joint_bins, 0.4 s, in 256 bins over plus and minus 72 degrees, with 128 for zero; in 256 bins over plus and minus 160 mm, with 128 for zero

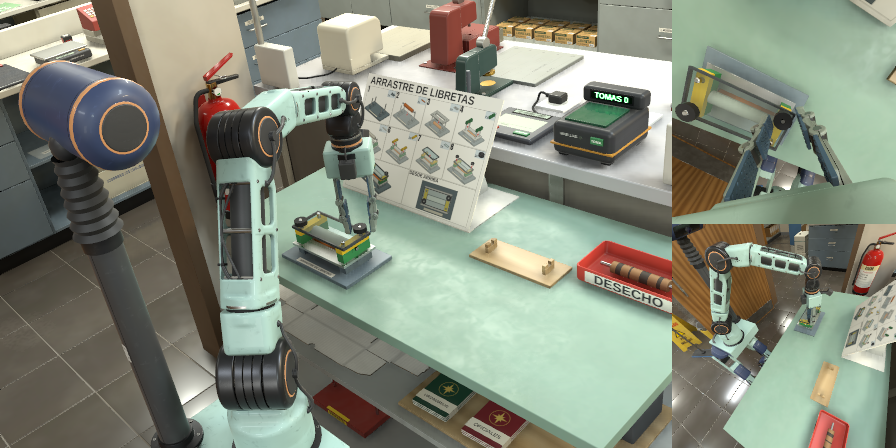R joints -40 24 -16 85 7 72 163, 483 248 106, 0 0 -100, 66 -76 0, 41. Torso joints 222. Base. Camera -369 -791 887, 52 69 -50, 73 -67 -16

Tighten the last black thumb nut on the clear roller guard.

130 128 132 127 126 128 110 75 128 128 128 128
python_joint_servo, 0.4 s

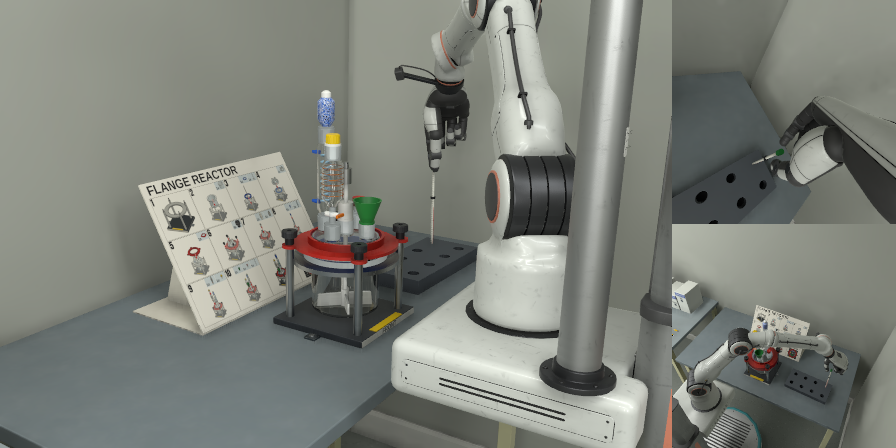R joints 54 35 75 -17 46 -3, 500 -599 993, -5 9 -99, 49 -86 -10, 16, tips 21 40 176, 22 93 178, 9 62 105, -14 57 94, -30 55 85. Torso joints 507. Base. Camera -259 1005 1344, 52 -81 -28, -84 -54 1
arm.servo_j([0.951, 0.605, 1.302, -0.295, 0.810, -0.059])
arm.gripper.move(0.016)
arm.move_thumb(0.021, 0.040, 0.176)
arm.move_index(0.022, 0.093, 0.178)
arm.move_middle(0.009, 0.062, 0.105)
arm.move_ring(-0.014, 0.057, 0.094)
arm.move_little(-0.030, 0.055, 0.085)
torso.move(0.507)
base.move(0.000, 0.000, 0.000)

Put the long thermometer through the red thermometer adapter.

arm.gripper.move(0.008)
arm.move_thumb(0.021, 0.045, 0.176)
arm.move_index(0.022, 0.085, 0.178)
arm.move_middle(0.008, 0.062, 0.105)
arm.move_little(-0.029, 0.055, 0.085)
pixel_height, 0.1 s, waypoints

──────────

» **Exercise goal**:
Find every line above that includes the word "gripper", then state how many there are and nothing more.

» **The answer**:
2